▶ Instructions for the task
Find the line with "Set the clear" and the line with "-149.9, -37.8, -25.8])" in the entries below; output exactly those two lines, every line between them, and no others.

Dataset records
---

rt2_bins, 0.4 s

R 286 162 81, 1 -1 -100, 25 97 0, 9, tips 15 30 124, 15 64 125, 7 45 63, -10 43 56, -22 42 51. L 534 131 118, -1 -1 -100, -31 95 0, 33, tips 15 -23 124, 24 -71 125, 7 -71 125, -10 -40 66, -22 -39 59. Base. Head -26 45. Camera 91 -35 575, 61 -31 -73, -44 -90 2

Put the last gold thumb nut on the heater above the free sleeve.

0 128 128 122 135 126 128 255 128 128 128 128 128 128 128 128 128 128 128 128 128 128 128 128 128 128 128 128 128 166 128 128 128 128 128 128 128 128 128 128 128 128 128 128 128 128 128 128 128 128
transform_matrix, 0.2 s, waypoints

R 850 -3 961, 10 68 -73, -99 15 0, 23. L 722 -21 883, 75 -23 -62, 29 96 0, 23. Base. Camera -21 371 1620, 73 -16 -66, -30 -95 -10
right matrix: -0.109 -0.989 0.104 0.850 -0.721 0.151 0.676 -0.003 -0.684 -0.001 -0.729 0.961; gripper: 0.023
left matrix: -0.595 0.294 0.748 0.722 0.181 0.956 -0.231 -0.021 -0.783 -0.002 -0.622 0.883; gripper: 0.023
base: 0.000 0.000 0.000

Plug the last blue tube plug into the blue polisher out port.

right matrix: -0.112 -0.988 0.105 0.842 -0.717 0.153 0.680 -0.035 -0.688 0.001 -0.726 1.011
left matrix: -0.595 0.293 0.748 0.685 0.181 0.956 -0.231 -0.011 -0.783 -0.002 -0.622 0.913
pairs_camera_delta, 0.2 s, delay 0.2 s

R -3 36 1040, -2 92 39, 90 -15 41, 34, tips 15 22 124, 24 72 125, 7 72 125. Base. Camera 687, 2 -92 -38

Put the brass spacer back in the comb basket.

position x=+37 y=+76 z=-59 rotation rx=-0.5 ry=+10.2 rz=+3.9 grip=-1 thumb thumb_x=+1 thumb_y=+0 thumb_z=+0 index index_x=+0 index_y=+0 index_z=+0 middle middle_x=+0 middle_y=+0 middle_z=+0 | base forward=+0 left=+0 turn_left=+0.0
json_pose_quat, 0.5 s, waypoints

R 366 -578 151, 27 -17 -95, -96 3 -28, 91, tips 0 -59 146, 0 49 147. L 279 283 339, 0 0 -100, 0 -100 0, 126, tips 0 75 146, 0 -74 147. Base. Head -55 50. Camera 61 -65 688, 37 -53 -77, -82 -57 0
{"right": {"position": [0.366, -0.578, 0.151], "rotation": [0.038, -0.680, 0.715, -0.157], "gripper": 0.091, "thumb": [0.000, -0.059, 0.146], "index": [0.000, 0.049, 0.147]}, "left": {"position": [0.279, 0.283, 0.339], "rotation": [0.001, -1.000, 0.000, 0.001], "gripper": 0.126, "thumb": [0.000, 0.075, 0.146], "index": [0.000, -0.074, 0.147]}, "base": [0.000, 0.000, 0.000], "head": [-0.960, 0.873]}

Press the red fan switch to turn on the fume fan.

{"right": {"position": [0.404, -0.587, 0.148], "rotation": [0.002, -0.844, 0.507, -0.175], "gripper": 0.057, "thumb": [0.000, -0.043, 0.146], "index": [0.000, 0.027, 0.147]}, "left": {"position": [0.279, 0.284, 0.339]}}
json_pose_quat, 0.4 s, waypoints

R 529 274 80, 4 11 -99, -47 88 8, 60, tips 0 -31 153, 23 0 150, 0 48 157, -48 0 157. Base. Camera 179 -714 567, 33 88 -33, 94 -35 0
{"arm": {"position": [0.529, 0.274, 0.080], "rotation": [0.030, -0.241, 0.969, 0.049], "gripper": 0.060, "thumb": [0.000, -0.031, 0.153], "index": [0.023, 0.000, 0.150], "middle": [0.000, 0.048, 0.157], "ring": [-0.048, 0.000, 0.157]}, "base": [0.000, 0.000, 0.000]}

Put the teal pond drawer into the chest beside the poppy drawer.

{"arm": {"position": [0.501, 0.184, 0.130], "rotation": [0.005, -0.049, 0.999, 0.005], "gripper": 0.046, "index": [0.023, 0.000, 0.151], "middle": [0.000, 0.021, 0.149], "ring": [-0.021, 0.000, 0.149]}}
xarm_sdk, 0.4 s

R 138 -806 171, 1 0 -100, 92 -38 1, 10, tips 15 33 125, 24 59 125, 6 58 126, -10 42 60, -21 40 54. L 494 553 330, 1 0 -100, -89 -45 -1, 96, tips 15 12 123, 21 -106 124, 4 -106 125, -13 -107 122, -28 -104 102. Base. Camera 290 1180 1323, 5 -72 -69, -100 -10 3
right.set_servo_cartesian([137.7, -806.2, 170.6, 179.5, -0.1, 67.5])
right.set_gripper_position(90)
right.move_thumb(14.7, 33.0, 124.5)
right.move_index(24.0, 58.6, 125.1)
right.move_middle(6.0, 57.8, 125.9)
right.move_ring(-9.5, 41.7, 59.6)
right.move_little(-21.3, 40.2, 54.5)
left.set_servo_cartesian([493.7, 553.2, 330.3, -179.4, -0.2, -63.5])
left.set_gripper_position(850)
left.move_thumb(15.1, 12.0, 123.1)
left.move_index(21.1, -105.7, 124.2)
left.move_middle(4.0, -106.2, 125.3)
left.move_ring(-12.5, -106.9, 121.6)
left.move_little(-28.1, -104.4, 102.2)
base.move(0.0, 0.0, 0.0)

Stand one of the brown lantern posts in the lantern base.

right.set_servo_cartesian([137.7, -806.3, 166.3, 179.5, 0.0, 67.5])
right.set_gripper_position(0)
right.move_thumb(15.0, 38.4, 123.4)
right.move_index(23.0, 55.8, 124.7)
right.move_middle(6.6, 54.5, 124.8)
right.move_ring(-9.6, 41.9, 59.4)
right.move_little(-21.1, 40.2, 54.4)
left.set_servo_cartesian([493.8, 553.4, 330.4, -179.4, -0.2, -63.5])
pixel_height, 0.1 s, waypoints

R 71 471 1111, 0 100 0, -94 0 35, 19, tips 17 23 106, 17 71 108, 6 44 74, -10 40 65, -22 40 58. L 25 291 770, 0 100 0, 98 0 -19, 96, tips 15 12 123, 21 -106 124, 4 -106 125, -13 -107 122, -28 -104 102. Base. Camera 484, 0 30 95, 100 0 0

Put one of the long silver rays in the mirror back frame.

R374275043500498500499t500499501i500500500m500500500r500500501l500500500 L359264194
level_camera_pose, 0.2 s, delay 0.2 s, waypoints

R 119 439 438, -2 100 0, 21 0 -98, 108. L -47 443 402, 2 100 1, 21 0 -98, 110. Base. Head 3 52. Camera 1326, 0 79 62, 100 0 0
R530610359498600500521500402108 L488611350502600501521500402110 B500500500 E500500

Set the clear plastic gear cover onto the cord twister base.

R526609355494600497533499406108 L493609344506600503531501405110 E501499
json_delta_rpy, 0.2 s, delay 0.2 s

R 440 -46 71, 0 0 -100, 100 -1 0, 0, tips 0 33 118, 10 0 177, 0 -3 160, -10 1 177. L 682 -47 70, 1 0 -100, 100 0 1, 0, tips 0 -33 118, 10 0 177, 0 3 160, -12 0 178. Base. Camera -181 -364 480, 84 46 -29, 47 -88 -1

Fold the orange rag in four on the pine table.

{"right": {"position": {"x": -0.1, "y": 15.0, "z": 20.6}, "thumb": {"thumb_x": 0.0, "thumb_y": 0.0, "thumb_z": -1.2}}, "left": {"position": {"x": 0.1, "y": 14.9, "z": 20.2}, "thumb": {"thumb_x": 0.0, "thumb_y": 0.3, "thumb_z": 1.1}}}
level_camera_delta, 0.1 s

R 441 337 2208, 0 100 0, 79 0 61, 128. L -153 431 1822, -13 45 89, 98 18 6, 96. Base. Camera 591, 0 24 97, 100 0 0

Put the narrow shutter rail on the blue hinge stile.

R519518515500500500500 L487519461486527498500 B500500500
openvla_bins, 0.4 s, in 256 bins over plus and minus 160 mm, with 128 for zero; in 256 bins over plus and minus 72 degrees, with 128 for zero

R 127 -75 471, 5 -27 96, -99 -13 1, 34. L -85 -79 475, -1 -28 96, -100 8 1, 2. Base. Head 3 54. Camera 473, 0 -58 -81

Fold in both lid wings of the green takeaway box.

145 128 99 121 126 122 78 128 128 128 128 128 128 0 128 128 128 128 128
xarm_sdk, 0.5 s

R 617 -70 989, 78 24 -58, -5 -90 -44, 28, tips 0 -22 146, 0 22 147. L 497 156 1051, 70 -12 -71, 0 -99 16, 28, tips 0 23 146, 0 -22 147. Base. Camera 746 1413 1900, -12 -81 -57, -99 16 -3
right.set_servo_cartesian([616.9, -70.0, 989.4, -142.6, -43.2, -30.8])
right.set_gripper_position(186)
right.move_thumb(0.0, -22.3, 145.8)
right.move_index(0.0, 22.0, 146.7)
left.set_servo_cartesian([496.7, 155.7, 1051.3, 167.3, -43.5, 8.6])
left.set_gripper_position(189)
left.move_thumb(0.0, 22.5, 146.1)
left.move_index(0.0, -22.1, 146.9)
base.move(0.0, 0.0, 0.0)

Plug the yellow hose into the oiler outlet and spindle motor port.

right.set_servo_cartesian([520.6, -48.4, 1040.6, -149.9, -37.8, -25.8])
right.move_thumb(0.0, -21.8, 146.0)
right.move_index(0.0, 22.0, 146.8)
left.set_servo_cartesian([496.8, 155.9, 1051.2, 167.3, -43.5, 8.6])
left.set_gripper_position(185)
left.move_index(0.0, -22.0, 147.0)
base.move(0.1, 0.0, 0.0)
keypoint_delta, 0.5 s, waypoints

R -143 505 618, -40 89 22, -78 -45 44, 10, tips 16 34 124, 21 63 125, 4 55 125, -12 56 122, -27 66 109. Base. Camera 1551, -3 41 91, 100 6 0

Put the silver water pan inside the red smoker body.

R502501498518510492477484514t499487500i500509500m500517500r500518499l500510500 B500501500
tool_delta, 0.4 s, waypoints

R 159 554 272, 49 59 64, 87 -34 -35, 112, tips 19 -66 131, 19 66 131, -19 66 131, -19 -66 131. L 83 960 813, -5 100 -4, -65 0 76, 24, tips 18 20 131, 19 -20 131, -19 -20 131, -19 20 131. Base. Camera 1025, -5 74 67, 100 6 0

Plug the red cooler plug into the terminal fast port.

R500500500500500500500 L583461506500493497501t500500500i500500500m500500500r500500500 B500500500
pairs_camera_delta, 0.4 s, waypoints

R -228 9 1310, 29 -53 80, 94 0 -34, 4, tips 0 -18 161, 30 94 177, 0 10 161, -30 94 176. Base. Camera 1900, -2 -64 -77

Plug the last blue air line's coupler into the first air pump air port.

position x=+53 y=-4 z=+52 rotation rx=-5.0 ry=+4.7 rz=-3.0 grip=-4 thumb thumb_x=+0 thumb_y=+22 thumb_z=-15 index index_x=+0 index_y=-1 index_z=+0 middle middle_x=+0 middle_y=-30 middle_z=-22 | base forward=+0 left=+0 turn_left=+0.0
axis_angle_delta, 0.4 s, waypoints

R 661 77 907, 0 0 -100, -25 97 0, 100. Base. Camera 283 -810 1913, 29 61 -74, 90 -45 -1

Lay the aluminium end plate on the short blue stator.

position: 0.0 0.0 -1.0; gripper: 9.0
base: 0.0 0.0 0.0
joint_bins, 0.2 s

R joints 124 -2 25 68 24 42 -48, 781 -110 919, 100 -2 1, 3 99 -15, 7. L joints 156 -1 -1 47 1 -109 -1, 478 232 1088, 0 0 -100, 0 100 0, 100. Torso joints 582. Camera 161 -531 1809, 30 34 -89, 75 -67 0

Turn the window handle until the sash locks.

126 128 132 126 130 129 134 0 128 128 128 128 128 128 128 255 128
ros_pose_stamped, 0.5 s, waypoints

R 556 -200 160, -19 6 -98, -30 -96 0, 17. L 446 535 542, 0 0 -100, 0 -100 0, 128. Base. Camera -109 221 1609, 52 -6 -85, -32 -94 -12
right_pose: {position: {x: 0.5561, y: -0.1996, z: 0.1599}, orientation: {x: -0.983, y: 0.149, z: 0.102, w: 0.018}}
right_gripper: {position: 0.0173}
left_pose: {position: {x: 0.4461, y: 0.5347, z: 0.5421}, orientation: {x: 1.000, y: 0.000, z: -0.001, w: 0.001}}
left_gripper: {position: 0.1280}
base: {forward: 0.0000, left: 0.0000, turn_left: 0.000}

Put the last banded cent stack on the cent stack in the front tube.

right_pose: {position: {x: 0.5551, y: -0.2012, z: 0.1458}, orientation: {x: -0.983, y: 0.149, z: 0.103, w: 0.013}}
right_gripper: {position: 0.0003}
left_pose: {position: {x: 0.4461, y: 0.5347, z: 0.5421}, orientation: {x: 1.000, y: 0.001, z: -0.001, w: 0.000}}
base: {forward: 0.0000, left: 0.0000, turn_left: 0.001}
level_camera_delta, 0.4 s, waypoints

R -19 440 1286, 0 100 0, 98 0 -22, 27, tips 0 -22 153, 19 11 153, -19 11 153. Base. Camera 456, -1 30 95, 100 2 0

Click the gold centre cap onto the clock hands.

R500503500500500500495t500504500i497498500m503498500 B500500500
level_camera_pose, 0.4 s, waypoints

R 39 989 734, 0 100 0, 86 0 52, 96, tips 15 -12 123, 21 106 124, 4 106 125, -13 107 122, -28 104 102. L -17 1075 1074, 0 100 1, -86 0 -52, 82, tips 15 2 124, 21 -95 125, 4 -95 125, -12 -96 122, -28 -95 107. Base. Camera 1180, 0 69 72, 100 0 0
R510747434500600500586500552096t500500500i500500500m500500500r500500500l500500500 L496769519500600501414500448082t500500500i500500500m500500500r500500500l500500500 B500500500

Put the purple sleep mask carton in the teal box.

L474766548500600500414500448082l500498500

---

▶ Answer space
Set the clear plastic gear cover onto the cord twister base.

R526609355494600497533499406108 L493609344506600503531501405110 E501499
json_delta_rpy, 0.2 s, delay 0.2 s

R 440 -46 71, 0 0 -100, 100 -1 0, 0, tips 0 33 118, 10 0 177, 0 -3 160, -10 1 177. L 682 -47 70, 1 0 -100, 100 0 1, 0, tips 0 -33 118, 10 0 177, 0 3 160, -12 0 178. Base. Camera -181 -364 480, 84 46 -29, 47 -88 -1

Fold the orange rag in four on the pine table.

{"right": {"position": {"x": -0.1, "y": 15.0, "z": 20.6}, "thumb": {"thumb_x": 0.0, "thumb_y": 0.0, "thumb_z": -1.2}}, "left": {"position": {"x": 0.1, "y": 14.9, "z": 20.2}, "thumb": {"thumb_x": 0.0, "thumb_y": 0.3, "thumb_z": 1.1}}}
level_camera_delta, 0.1 s

R 441 337 2208, 0 100 0, 79 0 61, 128. L -153 431 1822, -13 45 89, 98 18 6, 96. Base. Camera 591, 0 24 97, 100 0 0

Put the narrow shutter rail on the blue hinge stile.

R519518515500500500500 L487519461486527498500 B500500500
openvla_bins, 0.4 s, in 256 bins over plus and minus 160 mm, with 128 for zero; in 256 bins over plus and minus 72 degrees, with 128 for zero

R 127 -75 471, 5 -27 96, -99 -13 1, 34. L -85 -79 475, -1 -28 96, -100 8 1, 2. Base. Head 3 54. Camera 473, 0 -58 -81

Fold in both lid wings of the green takeaway box.

145 128 99 121 126 122 78 128 128 128 128 128 128 0 128 128 128 128 128
xarm_sdk, 0.5 s

R 617 -70 989, 78 24 -58, -5 -90 -44, 28, tips 0 -22 146, 0 22 147. L 497 156 1051, 70 -12 -71, 0 -99 16, 28, tips 0 23 146, 0 -22 147. Base. Camera 746 1413 1900, -12 -81 -57, -99 16 -3
right.set_servo_cartesian([616.9, -70.0, 989.4, -142.6, -43.2, -30.8])
right.set_gripper_position(186)
right.move_thumb(0.0, -22.3, 145.8)
right.move_index(0.0, 22.0, 146.7)
left.set_servo_cartesian([496.7, 155.7, 1051.3, 167.3, -43.5, 8.6])
left.set_gripper_position(189)
left.move_thumb(0.0, 22.5, 146.1)
left.move_index(0.0, -22.1, 146.9)
base.move(0.0, 0.0, 0.0)

Plug the yellow hose into the oiler outlet and spindle motor port.

right.set_servo_cartesian([520.6, -48.4, 1040.6, -149.9, -37.8, -25.8])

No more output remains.